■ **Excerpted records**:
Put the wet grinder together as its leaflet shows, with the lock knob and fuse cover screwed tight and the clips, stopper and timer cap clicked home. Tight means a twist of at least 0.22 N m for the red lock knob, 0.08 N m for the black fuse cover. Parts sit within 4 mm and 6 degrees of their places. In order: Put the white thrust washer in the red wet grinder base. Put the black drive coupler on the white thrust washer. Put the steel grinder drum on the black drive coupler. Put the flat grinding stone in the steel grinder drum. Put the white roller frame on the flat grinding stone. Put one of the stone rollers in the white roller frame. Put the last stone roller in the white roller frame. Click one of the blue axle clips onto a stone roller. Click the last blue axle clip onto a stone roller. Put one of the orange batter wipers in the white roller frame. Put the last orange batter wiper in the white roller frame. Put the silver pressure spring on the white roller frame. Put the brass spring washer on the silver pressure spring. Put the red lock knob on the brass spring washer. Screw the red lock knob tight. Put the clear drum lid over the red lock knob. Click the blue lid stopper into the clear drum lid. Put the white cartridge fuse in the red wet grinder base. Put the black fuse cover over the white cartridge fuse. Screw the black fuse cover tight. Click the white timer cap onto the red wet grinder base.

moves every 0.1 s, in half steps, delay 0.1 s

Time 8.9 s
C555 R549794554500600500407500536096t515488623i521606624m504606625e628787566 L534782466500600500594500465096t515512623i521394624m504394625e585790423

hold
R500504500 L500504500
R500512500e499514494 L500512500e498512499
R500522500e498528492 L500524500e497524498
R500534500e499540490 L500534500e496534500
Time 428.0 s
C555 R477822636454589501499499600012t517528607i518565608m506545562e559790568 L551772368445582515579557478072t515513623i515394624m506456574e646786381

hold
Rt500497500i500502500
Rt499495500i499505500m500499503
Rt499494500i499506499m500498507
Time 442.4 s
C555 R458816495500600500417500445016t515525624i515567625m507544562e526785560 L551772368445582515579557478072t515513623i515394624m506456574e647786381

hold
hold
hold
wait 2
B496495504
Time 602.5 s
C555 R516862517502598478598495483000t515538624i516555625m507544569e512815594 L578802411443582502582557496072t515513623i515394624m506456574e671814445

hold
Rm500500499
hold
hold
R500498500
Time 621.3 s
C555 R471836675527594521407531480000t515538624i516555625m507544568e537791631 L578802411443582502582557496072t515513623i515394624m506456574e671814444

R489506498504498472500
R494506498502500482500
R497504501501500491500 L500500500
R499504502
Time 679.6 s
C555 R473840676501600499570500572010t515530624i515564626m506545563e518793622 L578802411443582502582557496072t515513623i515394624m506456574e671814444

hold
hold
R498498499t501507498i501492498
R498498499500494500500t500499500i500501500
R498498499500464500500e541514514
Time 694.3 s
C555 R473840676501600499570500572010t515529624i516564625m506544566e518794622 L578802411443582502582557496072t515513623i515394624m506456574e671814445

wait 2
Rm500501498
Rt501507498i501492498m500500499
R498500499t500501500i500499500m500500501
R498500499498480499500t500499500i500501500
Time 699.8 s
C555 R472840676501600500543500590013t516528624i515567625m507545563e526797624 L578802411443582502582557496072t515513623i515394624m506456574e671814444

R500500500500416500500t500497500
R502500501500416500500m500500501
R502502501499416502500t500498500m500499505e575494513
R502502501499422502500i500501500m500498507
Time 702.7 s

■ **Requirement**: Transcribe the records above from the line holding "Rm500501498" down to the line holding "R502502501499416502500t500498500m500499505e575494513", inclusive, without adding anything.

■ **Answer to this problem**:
Rm500501498
Rt501507498i501492498m500500499
R498500499t500501500i500499500m500500501
R498500499498480499500t500499500i500501500
Time 699.8 s
C555 R472840676501600500543500590013t516528624i515567625m507545563e526797624 L578802411443582502582557496072t515513623i515394624m506456574e671814444

R500500500500416500500t500497500
R502500501500416500500m500500501
R502502501499416502500t500498500m500499505e575494513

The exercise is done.